The photographer unwittingly takes a picture of her looking cross-eyed at a fly on her nose which turns out to be the photo entered in the contest. Entrants must go to a Town Hall ball, but Ma, Prissy and Lotta won't allow her to go. Waite sees her crying on the front steps and tells her he will take her to the ball. She says she has nothing to wear, so he convinces her to use one of her stepsisters' dresses. At the judges' table, Prissy and Lotta react violently when they see the dress. The embarrassed Ella flees the ball, losing one of her slippers. She heads for an employment agency hoping for a new start, only to be placed right back with Ma, who vows to punish her severely.

Later, the judges come to the house and tell Ella that she is the winner because they were amused by the cross-eyed photo and were looking at someone capable of comedy, much to Ella's disappointment at first, and Ma's fury. Ella heads for Hollywood, where she is disappointed to discover the contest was a fraud. Fearing what would happen if she tried to return to Roseville, she decides to stay in Hollywood and break into the industry as an actress the hard way; after substantial rejection and failed attempts to literally break into a studio lot, she succeeds, landing a contract to play the lead role in a rags-to-riches story similar to her own life.

Waite turns out to be football hero and wealthy heir George Waite, who runs to Hollywood, sweeps Ella off her feet on the set, and marries her. The two have a child and live happily ever after.

==Production==
Portions of the film take place on the sets of a movie studio, so many regulars at First National Studios appear in the film.
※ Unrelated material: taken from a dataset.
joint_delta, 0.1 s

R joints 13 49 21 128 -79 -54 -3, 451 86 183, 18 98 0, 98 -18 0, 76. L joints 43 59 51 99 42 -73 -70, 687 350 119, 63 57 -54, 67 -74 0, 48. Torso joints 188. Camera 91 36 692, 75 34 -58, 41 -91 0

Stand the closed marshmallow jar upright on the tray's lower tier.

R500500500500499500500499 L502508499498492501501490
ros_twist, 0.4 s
The film's director, Alfred E. Green, appears in the film as the director of the film being shot as Ella Cinders (Colleen Moore) runs through the studio. Harry Langdon also makes a cameo in the film as a famous film comedian who is being directed by a young Frank Capra.
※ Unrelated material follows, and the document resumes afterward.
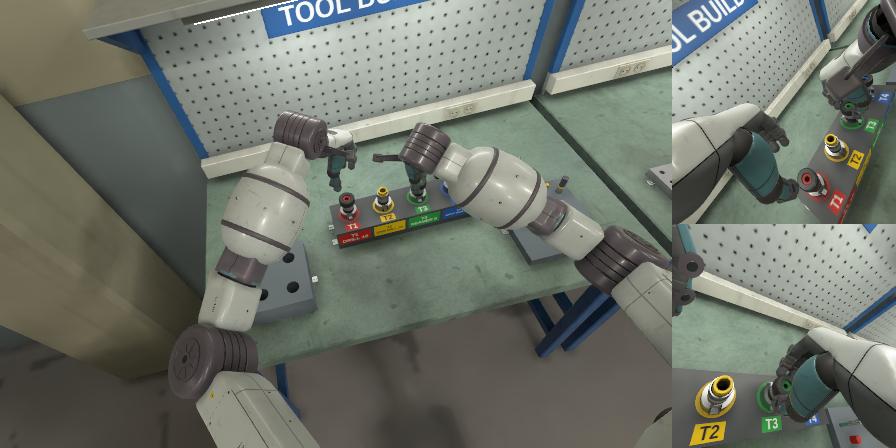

The character of George Waite/Waite Lifter (Lloyd Hughes) was a parody of real-life football star Red Grange, who likewise played at the University of Illinois and worked as an iceman during the offseason. This was the last time that Moore and Hughes starred together in a film, having previously played the leads in The Huntress (1923), Sally (1925), The Desert Flower (1925) and Irene (1926).

==Preservation and home media==
Copies of Ella Cinders are preserved at the UCLA Film & Television Archive, George Eastman Museum and the Library of Congress.

Ella Cinders is currently held in the public domain. It has since been released on DVD by Sunrise Silents, Reel Classic DVD and Grapevine Video.